Is AI changing the way we search?

Is AI changing the way we search?

Megan Dennison

Megan Dennison

We are currently witnessing the dawn of large language models (LLMs), such as ChatGPT. These are changing the way we work and the way we learn - particularly the way we search for information. There has been a huge reaction from education leaders, worrying about such tools being used to help students cheat their way through their studies, or fearing that they will be fed incorrect information. 

On the other hand, in the workplace, GenZ employees have bought into the AI hype. They are using the technology to help them with various work tasks, but have a huge fear of managers finding out. This is due to lack of company regulation around whether they should or shouldn’t be using these tools to support their work. 

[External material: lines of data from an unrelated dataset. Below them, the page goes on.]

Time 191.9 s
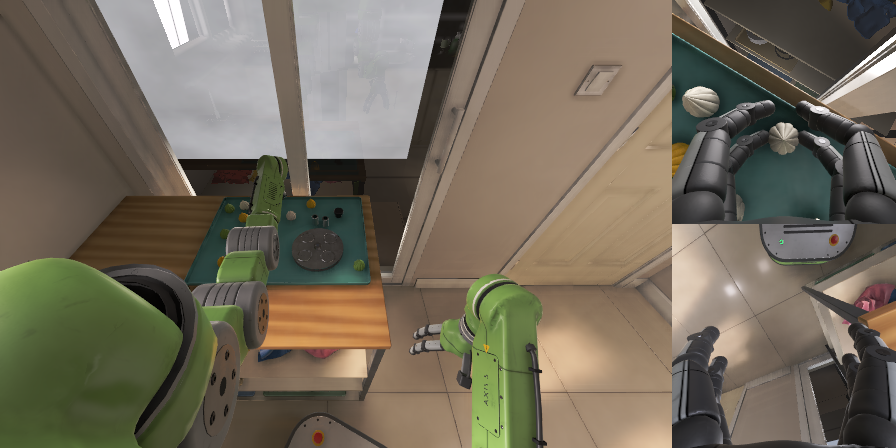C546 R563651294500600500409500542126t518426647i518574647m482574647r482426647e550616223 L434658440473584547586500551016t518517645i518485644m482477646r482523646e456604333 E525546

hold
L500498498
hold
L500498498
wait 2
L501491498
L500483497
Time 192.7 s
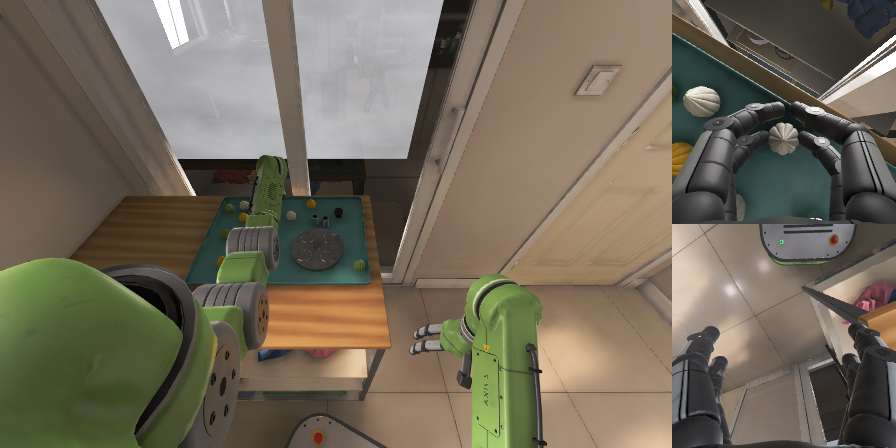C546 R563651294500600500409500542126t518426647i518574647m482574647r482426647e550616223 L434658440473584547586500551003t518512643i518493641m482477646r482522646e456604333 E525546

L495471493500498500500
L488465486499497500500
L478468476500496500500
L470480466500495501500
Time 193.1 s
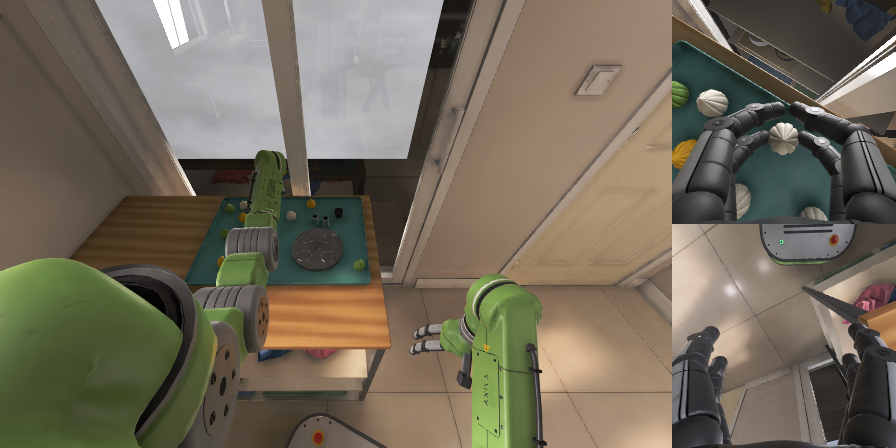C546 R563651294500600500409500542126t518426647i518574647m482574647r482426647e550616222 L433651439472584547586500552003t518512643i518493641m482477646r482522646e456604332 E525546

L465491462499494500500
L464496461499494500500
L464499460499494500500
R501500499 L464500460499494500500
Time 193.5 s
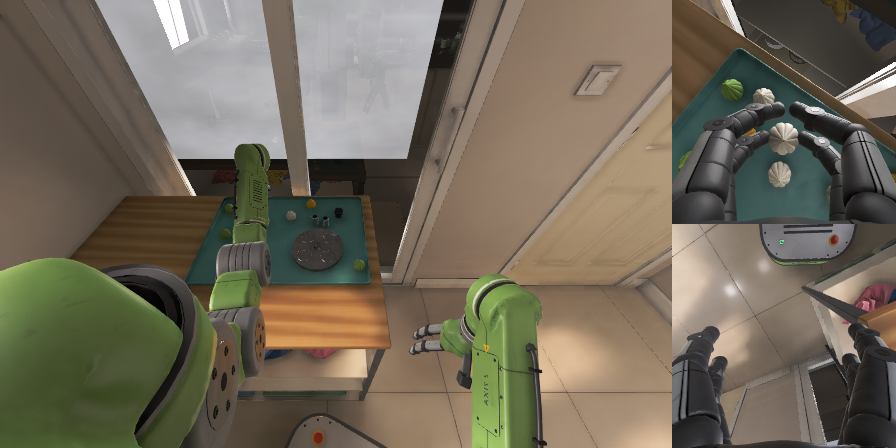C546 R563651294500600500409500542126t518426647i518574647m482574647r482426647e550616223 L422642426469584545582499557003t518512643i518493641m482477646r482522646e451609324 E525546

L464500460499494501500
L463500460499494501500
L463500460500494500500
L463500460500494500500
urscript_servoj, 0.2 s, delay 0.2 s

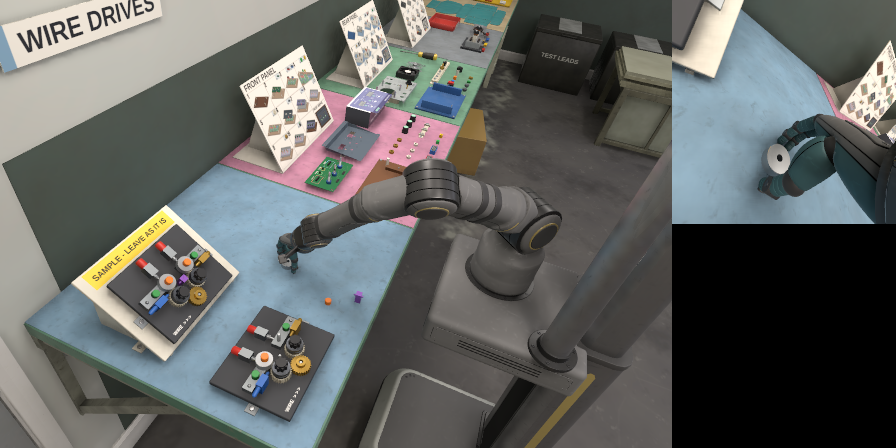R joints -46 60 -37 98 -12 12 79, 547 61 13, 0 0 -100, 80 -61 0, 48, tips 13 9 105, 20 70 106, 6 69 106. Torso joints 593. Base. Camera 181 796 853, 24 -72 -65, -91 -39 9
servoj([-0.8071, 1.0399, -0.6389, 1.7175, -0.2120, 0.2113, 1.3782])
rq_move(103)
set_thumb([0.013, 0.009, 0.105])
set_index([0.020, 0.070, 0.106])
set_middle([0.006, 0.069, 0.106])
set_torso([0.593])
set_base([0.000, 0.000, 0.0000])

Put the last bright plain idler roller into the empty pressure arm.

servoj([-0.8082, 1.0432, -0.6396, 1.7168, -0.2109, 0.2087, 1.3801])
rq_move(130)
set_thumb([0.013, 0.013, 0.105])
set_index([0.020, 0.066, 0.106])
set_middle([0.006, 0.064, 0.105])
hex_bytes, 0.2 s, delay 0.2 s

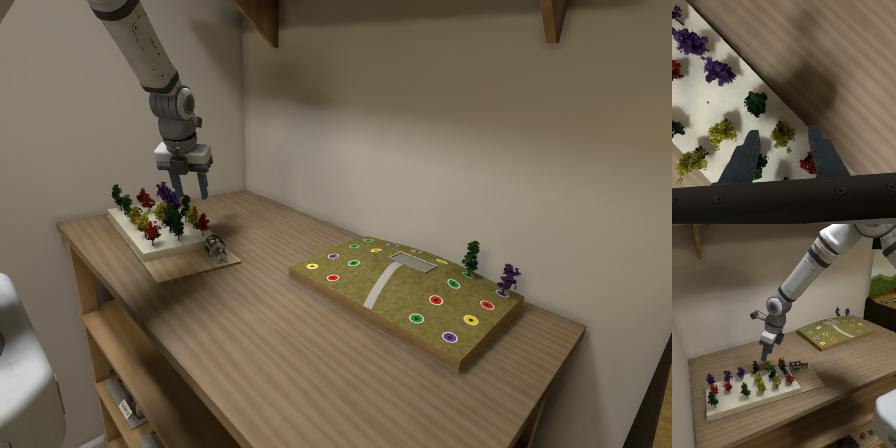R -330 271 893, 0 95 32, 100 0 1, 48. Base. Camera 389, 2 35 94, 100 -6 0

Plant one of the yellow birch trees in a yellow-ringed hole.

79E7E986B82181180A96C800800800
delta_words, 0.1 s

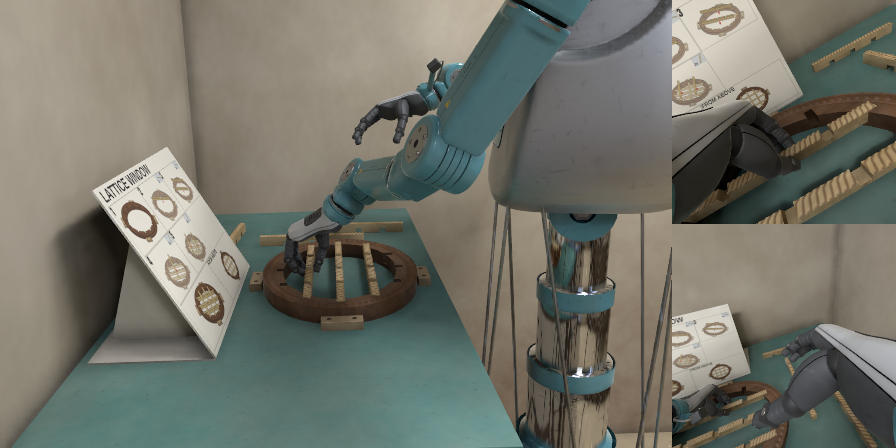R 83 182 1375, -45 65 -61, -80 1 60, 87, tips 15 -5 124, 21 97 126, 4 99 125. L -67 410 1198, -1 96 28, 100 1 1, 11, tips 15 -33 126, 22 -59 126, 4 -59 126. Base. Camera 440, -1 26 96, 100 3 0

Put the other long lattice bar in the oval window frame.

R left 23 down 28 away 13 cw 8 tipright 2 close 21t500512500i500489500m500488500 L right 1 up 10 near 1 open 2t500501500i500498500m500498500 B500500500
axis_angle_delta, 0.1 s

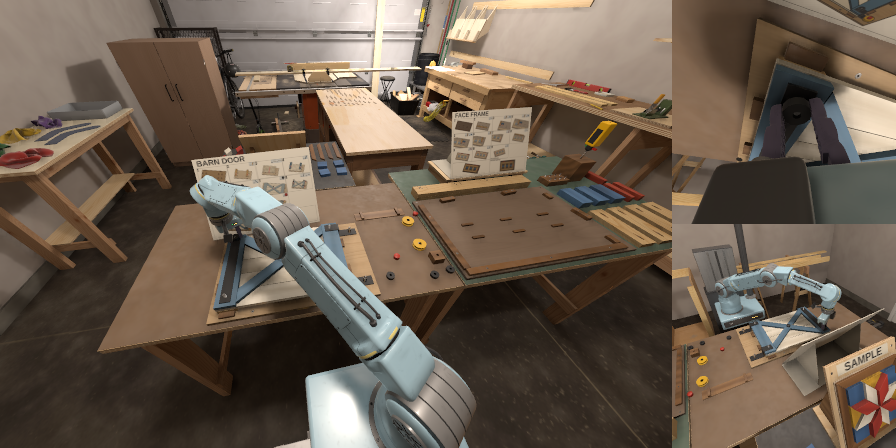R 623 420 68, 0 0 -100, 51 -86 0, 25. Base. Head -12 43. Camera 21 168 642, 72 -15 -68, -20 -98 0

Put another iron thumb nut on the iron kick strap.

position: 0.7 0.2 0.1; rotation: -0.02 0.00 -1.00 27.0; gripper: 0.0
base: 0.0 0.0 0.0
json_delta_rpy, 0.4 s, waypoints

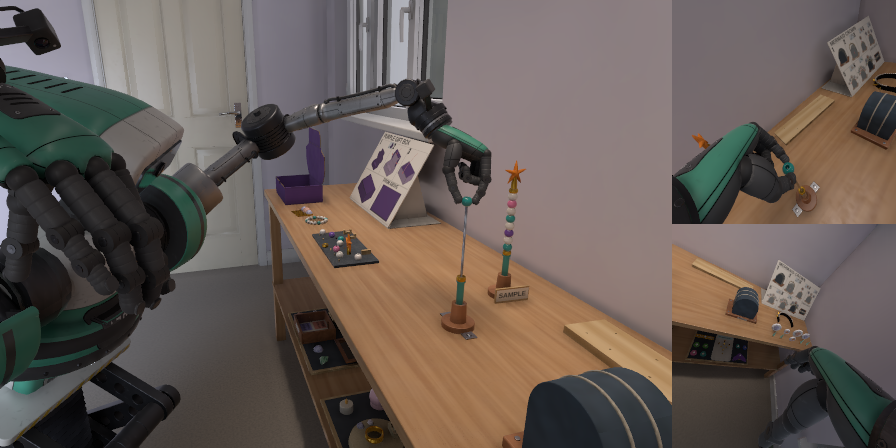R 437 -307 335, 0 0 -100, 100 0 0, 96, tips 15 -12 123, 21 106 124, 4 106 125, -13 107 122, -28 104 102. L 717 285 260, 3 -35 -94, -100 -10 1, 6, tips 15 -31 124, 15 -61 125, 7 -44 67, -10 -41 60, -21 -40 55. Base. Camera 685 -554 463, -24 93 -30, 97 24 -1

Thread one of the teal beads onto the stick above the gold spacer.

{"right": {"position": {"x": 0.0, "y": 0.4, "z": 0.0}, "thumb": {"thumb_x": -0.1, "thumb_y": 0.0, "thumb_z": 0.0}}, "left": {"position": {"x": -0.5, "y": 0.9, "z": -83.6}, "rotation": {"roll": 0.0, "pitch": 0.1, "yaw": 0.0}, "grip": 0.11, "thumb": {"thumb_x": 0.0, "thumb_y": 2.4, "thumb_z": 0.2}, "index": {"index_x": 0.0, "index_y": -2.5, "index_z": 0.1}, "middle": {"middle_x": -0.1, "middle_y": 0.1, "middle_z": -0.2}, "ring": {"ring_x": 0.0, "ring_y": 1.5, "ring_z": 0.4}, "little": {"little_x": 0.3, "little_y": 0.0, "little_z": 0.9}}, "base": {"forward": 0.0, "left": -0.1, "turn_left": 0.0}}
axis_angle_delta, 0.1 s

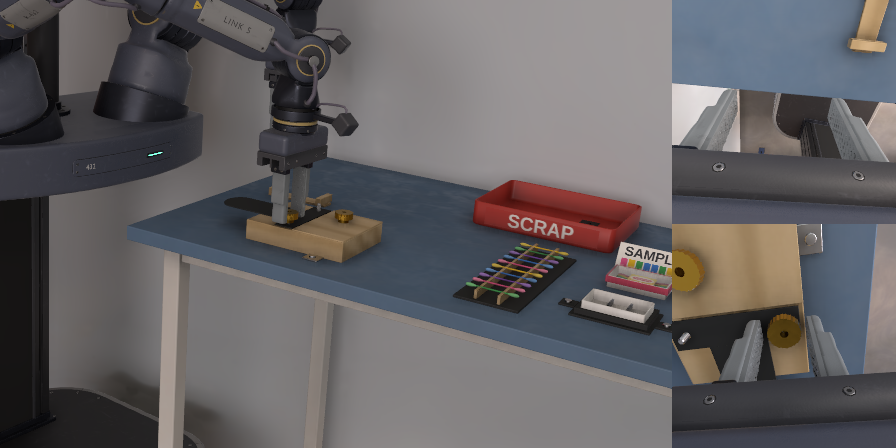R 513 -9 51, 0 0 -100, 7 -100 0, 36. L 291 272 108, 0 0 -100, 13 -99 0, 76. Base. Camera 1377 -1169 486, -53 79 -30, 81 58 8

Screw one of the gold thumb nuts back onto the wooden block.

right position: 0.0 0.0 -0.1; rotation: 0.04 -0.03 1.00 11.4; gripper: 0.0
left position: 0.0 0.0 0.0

The real conversation here though is, how useful is ChatGPT and other similar tools when it comes to research? With over 80% of the search market share, Google is the household favourite, but even Google has its limitations. Google is set up to search by keywords, but not to dive into granular and complex questions. For example, if I use Google and search ‘AI’, the results come back with a multitude of news items, various descriptions of AI and a range of company articles using the term ‘AI’. 

This is where tools like Chat GPT come in. Using an LLM, I have the ability to ask a question such as ‘Can you describe what AI is’, and it comes back with a detailed description of AI and its use cases. This is information that can be pulled into any written work without having to use a single brain cell. This type of language model has the ability to understand and respond to natural language and provide answers that are both informative and entertaining, generating a variety of responses to each user’s questions.  

However, the major limitation of ChatGPT is that the data only runs up to 2021, so for many trying to use this tool, the information will be far too out of date to create current and reliable content. This is a major point for those working in tech comms, as the speed of innovation is so fast that information quickly becomes outdated. 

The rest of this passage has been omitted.